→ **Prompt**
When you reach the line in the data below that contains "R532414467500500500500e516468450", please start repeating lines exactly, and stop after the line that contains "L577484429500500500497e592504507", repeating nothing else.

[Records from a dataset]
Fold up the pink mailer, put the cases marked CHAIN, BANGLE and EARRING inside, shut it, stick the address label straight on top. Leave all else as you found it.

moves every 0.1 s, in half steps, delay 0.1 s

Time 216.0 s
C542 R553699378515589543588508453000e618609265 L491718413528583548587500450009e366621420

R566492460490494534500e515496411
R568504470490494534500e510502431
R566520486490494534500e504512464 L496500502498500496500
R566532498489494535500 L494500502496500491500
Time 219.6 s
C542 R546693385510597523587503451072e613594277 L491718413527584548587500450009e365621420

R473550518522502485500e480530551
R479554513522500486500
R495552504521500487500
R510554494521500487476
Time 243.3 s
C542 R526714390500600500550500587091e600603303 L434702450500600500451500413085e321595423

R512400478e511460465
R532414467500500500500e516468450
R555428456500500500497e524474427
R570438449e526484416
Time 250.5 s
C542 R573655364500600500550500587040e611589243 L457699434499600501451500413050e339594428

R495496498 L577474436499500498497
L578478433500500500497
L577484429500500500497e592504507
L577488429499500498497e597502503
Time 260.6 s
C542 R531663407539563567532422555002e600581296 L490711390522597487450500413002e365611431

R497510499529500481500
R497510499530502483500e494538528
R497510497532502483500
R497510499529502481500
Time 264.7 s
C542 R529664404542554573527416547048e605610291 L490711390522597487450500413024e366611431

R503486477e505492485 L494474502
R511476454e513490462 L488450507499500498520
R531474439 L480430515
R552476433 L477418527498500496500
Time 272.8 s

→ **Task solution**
R532414467500500500500e516468450
R555428456500500500497e524474427
R570438449e526484416
Time 250.5 s
C542 R573655364500600500550500587040e611589243 L457699434499600501451500413050e339594428

R495496498 L577474436499500498497
L578478433500500500497
L577484429500500500497e592504507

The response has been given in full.